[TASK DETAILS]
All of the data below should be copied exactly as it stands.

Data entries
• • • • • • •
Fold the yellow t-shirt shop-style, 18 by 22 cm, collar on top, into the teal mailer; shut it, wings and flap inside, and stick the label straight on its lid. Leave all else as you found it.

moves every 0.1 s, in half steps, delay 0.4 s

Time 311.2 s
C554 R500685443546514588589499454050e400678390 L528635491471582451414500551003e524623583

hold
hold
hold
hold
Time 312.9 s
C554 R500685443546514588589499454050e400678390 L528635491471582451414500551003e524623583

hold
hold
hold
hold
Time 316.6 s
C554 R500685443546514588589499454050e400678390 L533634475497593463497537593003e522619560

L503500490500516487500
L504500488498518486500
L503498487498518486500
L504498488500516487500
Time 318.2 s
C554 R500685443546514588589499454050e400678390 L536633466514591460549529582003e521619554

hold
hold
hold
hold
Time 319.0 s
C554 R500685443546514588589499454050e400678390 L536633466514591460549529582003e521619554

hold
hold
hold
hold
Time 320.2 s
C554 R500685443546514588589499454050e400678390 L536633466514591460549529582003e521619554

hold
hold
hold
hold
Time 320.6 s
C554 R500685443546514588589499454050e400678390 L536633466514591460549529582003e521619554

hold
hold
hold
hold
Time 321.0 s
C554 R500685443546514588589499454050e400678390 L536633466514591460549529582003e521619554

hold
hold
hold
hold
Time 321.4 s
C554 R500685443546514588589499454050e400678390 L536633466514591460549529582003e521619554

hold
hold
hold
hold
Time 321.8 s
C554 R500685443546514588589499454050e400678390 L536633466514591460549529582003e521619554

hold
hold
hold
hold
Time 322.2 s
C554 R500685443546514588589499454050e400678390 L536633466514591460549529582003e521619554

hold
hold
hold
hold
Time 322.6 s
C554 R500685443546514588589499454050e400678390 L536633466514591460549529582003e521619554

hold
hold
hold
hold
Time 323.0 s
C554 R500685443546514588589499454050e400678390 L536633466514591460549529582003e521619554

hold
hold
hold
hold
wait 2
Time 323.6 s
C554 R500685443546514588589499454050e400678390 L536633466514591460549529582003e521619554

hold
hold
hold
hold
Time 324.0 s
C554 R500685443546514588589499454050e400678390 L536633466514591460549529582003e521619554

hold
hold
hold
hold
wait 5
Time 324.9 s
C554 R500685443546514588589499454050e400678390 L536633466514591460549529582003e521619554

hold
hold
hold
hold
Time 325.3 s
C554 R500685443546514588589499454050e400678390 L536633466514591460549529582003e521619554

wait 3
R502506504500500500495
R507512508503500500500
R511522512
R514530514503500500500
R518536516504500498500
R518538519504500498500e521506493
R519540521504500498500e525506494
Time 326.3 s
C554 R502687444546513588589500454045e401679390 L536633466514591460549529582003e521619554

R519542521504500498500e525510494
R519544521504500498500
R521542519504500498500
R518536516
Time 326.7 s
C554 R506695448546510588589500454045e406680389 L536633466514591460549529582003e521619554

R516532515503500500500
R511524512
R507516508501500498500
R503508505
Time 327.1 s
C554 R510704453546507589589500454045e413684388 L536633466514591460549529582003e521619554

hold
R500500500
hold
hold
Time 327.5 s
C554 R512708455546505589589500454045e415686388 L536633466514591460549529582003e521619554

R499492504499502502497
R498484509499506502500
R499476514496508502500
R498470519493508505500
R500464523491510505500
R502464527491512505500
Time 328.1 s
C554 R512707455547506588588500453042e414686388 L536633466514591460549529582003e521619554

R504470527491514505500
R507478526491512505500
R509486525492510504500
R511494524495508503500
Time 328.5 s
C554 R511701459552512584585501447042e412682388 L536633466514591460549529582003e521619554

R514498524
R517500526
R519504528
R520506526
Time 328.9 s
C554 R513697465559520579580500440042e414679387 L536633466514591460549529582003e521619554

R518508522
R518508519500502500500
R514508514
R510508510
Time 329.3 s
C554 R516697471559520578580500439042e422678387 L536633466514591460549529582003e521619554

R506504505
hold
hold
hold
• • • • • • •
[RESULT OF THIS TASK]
Fold the yellow t-shirt shop-style, 18 by 22 cm, collar on top, into the teal mailer; shut it, wings and flap inside, and stick the label straight on its lid. Leave all else as you found it.

moves every 0.1 s, in half steps, delay 0.4 s

Time 311.2 s
C554 R500685443546514588589499454050e400678390 L528635491471582451414500551003e524623583

hold
hold
hold
hold
Time 312.9 s
C554 R500685443546514588589499454050e400678390 L528635491471582451414500551003e524623583

hold
hold
hold
hold
Time 316.6 s
C554 R500685443546514588589499454050e400678390 L533634475497593463497537593003e522619560

L503500490500516487500
L504500488498518486500
L503498487498518486500
L504498488500516487500
Time 318.2 s
C554 R500685443546514588589499454050e400678390 L536633466514591460549529582003e521619554

hold
hold
hold
hold
Time 319.0 s
C554 R500685443546514588589499454050e400678390 L536633466514591460549529582003e521619554

hold
hold
hold
hold
Time 320.2 s
C554 R500685443546514588589499454050e400678390 L536633466514591460549529582003e521619554

hold
hold
hold
hold
Time 320.6 s
C554 R500685443546514588589499454050e400678390 L536633466514591460549529582003e521619554

hold
hold
hold
hold
Time 321.0 s
C554 R500685443546514588589499454050e400678390 L536633466514591460549529582003e521619554

hold
hold
hold
hold
Time 321.4 s
C554 R500685443546514588589499454050e400678390 L536633466514591460549529582003e521619554

hold
hold
hold
hold
Time 321.8 s
C554 R500685443546514588589499454050e400678390 L536633466514591460549529582003e521619554

hold
hold
hold
hold
Time 322.2 s
C554 R500685443546514588589499454050e400678390 L536633466514591460549529582003e521619554

hold
hold
hold
hold
Time 322.6 s
C554 R500685443546514588589499454050e400678390 L536633466514591460549529582003e521619554

hold
hold
hold
hold
Time 323.0 s
C554 R500685443546514588589499454050e400678390 L536633466514591460549529582003e521619554

hold
hold
hold
hold
wait 2
Time 323.6 s
C554 R500685443546514588589499454050e400678390 L536633466514591460549529582003e521619554

hold
hold
hold
hold
Time 324.0 s
C554 R500685443546514588589499454050e400678390 L536633466514591460549529582003e521619554

hold
hold
hold
hold
wait 5
Time 324.9 s
C554 R500685443546514588589499454050e400678390 L536633466514591460549529582003e521619554

hold
hold
hold
hold
Time 325.3 s
C554 R500685443546514588589499454050e400678390 L536633466514591460549529582003e521619554

wait 3
R502506504500500500495
R507512508503500500500
R511522512
R514530514503500500500
R518536516504500498500
R518538519504500498500e521506493
R519540521504500498500e525506494
Time 326.3 s
C554 R502687444546513588589500454045e401679390 L536633466514591460549529582003e521619554

R519542521504500498500e525510494
R519544521504500498500
R521542519504500498500
R518536516
Time 326.7 s
C554 R506695448546510588589500454045e406680389 L536633466514591460549529582003e521619554

R516532515503500500500
R511524512
R507516508501500498500
R503508505
Time 327.1 s
C554 R510704453546507589589500454045e413684388 L536633466514591460549529582003e521619554

hold
R500500500
hold
hold
Time 327.5 s
C554 R512708455546505589589500454045e415686388 L536633466514591460549529582003e521619554

R499492504499502502497
R498484509499506502500
R499476514496508502500
R498470519493508505500
R500464523491510505500
R502464527491512505500
Time 328.1 s
C554 R512707455547506588588500453042e414686388 L536633466514591460549529582003e521619554

R504470527491514505500
R507478526491512505500
R509486525492510504500
R511494524495508503500
Time 328.5 s
C554 R511701459552512584585501447042e412682388 L536633466514591460549529582003e521619554

R514498524
R517500526
R519504528
R520506526
Time 328.9 s
C554 R513697465559520579580500440042e414679387 L536633466514591460549529582003e521619554

R518508522
R518508519500502500500
R514508514
R510508510
Time 329.3 s
C554 R516697471559520578580500439042e422678387 L536633466514591460549529582003e521619554

R506504505
hold
hold
hold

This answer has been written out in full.